Tasting Notes: How Max Richter turned Krug champagne into beautiful music
A remarkable new collaboration hopes to capture the sonic majesty of the 2008 vintage
- Words: Joseph Bullmore
- Photography: Krug
What does good champagne sound like? Not the pop of the cork (though is there a finer herald of good times than that?). Nor the fizzle of the foam or the steady sparkle of the bubbles. But on the palate; in the frontal cortex. “Come quickly, I’m tasting stars,” was the closest one of its originators was able to get to summing up champagne’s particular taste, its sensory essence — an example, as much as anything else, of the difficulties of describing the indescribable.

Three distinct expressions from a remarkable year, each interpreted through both wine and music.
Max Richter is better equipped than most for the challenge. Over 14 studio albums and countless film and television scores (would Hamnet have had its visceral beauty without Richter's strings?) he has soundtracked the lilting spectrum of human experience. Now, in partnership with Krug, he has released a suite of works that attempt somehow to capture the essence of three particular cuvées of champagne from a single year: Krug Clos d’Ambonnay 2008; Krug 2008; and Krug Grand Cuvée 164ème. This was a year, after all, in which “the harvest was described as exceptional and is considered one of the last truly classical northern climate years, marked by cool conditions, balanced contrasts and steady ripenings,” according to Krug Cellar Master Julie Cavil. It is a vintage that is both modern and current — and yet filled with a timeless classicism, she points out. Which might be the perfect descriptor, as it happens, of Richter’s own talent.

But how did the process begin? How do you turn tasting notes into musical ones? Richter began his creative process in the vineyards and the cellars, he says. “In a way, there was a big reservoir of experience to draw on.” The process of composition was like imagining “a parallel text.” Something that isn’t simply “descriptive” of the champagnes — but “also feels like them,” he says. “It’s a multisensory thing. It’s about the light, it's about texture; it's about time, the earth, the wind, the temperature that day; but also history, culture, people, and their intentions.” A great crushing together and blending of different elements and influences, perhaps — like ripe grapes, flushed with sunlight and sugar, being pressed for fermentation. Richter also brought his own memories of Krug to the mix, of course.
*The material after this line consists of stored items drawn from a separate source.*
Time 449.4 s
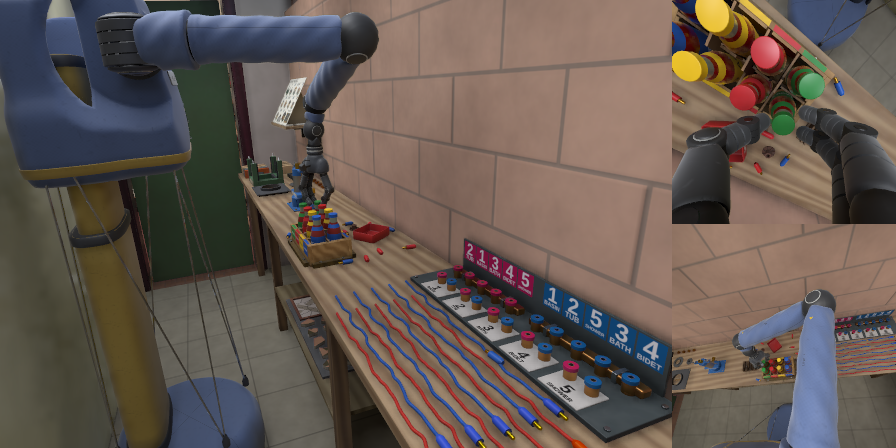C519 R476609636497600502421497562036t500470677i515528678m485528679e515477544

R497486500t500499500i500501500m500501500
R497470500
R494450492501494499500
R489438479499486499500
It is his favourite champagne, and he jokes that all of his children were “Krug babies”.

Max Richter and Krug Cellar Master Julie Cavil in the vineyards, where the creative process first took shape.
This melding of so many different elements is clearly a complex task. “Like all creative things, it's quite hard to talk about,” Richter says. “You know, because we just sort of do it and we feel it.” The best way the composer seems able to describe the process is to say that he holds a particular feeling inside his head — and then composes his way towards it. If he feels the work is leading him away from the feeling then he discards it. If the work is pulling him closer to it, he keeps it, and doubles down. Naturally, it is a creative act that takes time. Which is where the parallels with champagne become particularly useful.

“There are bottles in the cellars there that are hundreds of years old,” Richter says of Krug’s historic maison. “As a cultural practice, [winemaking] is an expression of people in a place over time doing something. They have very specific aims. It's part science, it's part art. But there is a kind of classicism in it.” Like viticulture, he points out, “musical languages are things which have evolved over time.” Mozart might have used the same chord as Richter, but the intervening years — the shared cultural memory and wider context — may make it feel different when laid down in 2026. This is also true of winemaking. Vintages evolve underground and in the bottle, yes — but also when set against what comes before and after them; and the changing sensory elements and moments in which they are drunk.
Centuries of craftsmanship underpin the character of each Krug cuvée.
So what does Krug’s particular 2008 sound like? It would be foolhardy to attempt to describe it here, obviously, in tools as blunt as mere words. (Come quickly! I am writing champagne!) But it is worth saying that Richter’s music is as striking, as immediate, as inescapable, as embracing as the wine itself. And like the wine, it doesn’t need much context or education or intellectualising to really come to life, to mean something to an individual. In this way it is simple, almost, as the most beautiful things often are. Which does not mean it is easy — and nor should we want it to be. After all, as Cavil concludes: “nothing is more complex than making things seem effortless.”